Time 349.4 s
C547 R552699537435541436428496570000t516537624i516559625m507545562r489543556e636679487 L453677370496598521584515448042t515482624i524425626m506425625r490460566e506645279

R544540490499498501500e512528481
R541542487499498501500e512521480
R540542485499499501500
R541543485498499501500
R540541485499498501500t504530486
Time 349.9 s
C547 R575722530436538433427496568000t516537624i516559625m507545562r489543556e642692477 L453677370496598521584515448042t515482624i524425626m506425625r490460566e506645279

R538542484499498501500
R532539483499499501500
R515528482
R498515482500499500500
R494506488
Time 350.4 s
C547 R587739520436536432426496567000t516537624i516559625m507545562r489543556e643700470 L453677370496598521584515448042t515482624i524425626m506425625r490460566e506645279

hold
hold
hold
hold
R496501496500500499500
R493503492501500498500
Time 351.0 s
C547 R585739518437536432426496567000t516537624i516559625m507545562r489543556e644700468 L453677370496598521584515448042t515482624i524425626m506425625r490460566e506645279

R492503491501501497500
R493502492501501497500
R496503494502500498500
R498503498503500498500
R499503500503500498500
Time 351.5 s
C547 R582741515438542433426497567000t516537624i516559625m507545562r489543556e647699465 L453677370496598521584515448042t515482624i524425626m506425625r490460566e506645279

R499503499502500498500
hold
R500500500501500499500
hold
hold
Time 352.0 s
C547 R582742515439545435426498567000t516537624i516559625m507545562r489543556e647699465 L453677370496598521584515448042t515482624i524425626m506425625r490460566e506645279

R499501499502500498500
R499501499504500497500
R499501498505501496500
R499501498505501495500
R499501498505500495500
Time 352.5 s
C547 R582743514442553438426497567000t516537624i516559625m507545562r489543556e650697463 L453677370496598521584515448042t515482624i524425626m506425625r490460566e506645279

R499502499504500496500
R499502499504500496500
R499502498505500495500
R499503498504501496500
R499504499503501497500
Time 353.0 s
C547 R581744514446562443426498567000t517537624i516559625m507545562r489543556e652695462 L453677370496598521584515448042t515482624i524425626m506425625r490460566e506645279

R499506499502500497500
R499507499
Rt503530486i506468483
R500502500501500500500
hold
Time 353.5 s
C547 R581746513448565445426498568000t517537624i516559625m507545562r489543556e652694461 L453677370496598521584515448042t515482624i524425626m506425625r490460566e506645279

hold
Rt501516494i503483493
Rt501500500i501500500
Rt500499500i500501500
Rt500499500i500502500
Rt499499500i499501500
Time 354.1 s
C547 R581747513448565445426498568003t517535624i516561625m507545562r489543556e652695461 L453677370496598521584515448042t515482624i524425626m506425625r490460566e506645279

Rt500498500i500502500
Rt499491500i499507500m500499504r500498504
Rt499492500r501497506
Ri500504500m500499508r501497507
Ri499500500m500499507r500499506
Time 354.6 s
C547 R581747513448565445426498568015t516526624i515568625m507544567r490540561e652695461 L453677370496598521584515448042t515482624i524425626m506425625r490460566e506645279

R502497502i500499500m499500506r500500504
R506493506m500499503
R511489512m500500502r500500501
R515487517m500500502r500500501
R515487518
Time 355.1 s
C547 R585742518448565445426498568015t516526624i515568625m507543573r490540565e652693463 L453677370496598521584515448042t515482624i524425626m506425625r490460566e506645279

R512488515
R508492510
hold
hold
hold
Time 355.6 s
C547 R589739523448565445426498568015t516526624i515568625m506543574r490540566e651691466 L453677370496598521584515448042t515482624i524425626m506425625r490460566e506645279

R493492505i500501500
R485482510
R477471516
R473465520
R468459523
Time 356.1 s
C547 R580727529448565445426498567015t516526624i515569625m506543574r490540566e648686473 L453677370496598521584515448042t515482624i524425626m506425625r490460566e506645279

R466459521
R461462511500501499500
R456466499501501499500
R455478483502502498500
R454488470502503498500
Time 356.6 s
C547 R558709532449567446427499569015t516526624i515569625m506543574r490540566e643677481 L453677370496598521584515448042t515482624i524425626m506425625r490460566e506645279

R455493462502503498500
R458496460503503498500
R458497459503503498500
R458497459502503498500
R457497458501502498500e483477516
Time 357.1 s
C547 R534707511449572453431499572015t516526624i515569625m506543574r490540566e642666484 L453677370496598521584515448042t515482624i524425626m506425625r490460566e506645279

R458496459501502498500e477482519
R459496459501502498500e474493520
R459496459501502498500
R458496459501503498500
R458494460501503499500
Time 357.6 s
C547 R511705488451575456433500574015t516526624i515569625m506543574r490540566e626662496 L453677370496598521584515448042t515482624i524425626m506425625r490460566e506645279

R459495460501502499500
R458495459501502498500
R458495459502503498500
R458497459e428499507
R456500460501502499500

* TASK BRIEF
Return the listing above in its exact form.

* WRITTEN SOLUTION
Time 349.4 s
C547 R552699537435541436428496570000t516537624i516559625m507545562r489543556e636679487 L453677370496598521584515448042t515482624i524425626m506425625r490460566e506645279

R544540490499498501500e512528481
R541542487499498501500e512521480
R540542485499499501500
R541543485498499501500
R540541485499498501500t504530486
Time 349.9 s
C547 R575722530436538433427496568000t516537624i516559625m507545562r489543556e642692477 L453677370496598521584515448042t515482624i524425626m506425625r490460566e506645279

R538542484499498501500
R532539483499499501500
R515528482
R498515482500499500500
R494506488
Time 350.4 s
C547 R587739520436536432426496567000t516537624i516559625m507545562r489543556e643700470 L453677370496598521584515448042t515482624i524425626m506425625r490460566e506645279

hold
hold
hold
hold
R496501496500500499500
R493503492501500498500
Time 351.0 s
C547 R585739518437536432426496567000t516537624i516559625m507545562r489543556e644700468 L453677370496598521584515448042t515482624i524425626m506425625r490460566e506645279

R492503491501501497500
R493502492501501497500
R496503494502500498500
R498503498503500498500
R499503500503500498500
Time 351.5 s
C547 R582741515438542433426497567000t516537624i516559625m507545562r489543556e647699465 L453677370496598521584515448042t515482624i524425626m506425625r490460566e506645279

R499503499502500498500
hold
R500500500501500499500
hold
hold
Time 352.0 s
C547 R582742515439545435426498567000t516537624i516559625m507545562r489543556e647699465 L453677370496598521584515448042t515482624i524425626m506425625r490460566e506645279

R499501499502500498500
R499501499504500497500
R499501498505501496500
R499501498505501495500
R499501498505500495500
Time 352.5 s
C547 R582743514442553438426497567000t516537624i516559625m507545562r489543556e650697463 L453677370496598521584515448042t515482624i524425626m506425625r490460566e506645279

R499502499504500496500
R499502499504500496500
R499502498505500495500
R499503498504501496500
R499504499503501497500
Time 353.0 s
C547 R581744514446562443426498567000t517537624i516559625m507545562r489543556e652695462 L453677370496598521584515448042t515482624i524425626m506425625r490460566e506645279

R499506499502500497500
R499507499
Rt503530486i506468483
R500502500501500500500
hold
Time 353.5 s
C547 R581746513448565445426498568000t517537624i516559625m507545562r489543556e652694461 L453677370496598521584515448042t515482624i524425626m506425625r490460566e506645279

hold
Rt501516494i503483493
Rt501500500i501500500
Rt500499500i500501500
Rt500499500i500502500
Rt499499500i499501500
Time 354.1 s
C547 R581747513448565445426498568003t517535624i516561625m507545562r489543556e652695461 L453677370496598521584515448042t515482624i524425626m506425625r490460566e506645279

Rt500498500i500502500
Rt499491500i499507500m500499504r500498504
Rt499492500r501497506
Ri500504500m500499508r501497507
Ri499500500m500499507r500499506
Time 354.6 s
C547 R581747513448565445426498568015t516526624i515568625m507544567r490540561e652695461 L453677370496598521584515448042t515482624i524425626m506425625r490460566e506645279

R502497502i500499500m499500506r500500504
R506493506m500499503
R511489512m500500502r500500501
R515487517m500500502r500500501
R515487518
Time 355.1 s
C547 R585742518448565445426498568015t516526624i515568625m507543573r490540565e652693463 L453677370496598521584515448042t515482624i524425626m506425625r490460566e506645279

R512488515
R508492510
hold
hold
hold
Time 355.6 s
C547 R589739523448565445426498568015t516526624i515568625m506543574r490540566e651691466 L453677370496598521584515448042t515482624i524425626m506425625r490460566e506645279

R493492505i500501500
R485482510
R477471516
R473465520
R468459523
Time 356.1 s
C547 R580727529448565445426498567015t516526624i515569625m506543574r490540566e648686473 L453677370496598521584515448042t515482624i524425626m506425625r490460566e506645279

R466459521
R461462511500501499500
R456466499501501499500
R455478483502502498500
R454488470502503498500
Time 356.6 s
C547 R558709532449567446427499569015t516526624i515569625m506543574r490540566e643677481 L453677370496598521584515448042t515482624i524425626m506425625r490460566e506645279

R455493462502503498500
R458496460503503498500
R458497459503503498500
R458497459502503498500
R457497458501502498500e483477516
Time 357.1 s
C547 R534707511449572453431499572015t516526624i515569625m506543574r490540566e642666484 L453677370496598521584515448042t515482624i524425626m506425625r490460566e506645279

R458496459501502498500e477482519
R459496459501502498500e474493520
R459496459501502498500
R458496459501503498500
R458494460501503499500
Time 357.6 s
C547 R511705488451575456433500574015t516526624i515569625m506543574r490540566e626662496 L453677370496598521584515448042t515482624i524425626m506425625r490460566e506645279

R459495460501502499500
R458495459501502498500
R458495459502503498500
R458497459e428499507
R456500460501502499500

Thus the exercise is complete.